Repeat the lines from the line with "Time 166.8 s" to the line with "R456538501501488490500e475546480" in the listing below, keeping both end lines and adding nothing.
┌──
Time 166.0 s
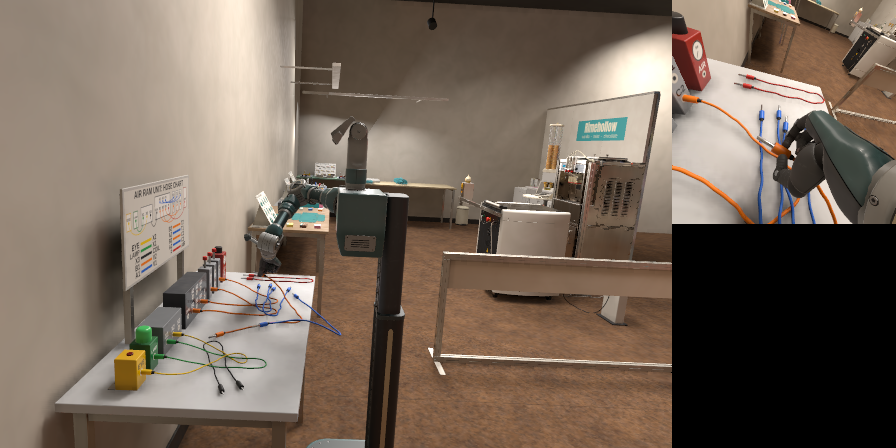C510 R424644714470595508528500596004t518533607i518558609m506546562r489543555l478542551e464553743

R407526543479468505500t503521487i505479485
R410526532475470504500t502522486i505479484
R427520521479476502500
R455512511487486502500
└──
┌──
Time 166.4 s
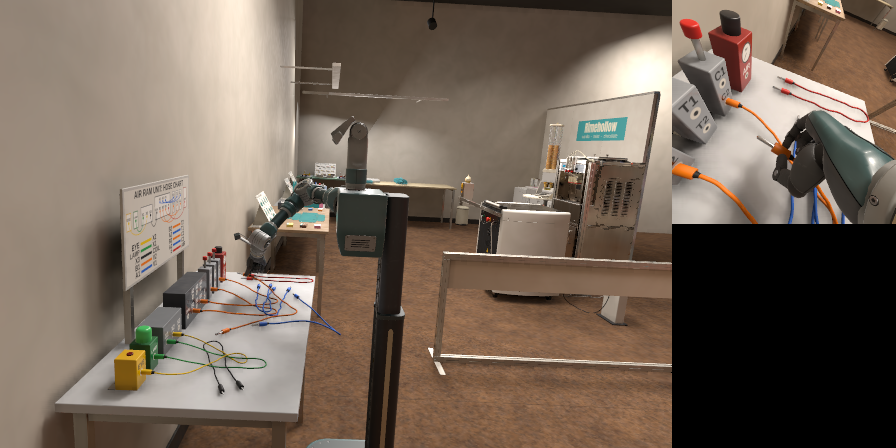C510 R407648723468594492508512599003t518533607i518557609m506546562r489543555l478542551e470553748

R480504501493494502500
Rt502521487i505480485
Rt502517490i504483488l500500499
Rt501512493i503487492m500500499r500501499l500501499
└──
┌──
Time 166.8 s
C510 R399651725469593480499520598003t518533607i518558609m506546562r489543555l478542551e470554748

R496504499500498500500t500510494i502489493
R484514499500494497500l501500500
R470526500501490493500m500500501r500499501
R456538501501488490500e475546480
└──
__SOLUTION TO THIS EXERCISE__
Time 166.8 s
C510 R399651725469593480499520598003t518533607i518558609m506546562r489543555l478542551e470554748

R496504499500498500500t500510494i502489493
R484514499500494497500l501500500
R470526500501490493500m500500501r500499501
R456538501501488490500e475546480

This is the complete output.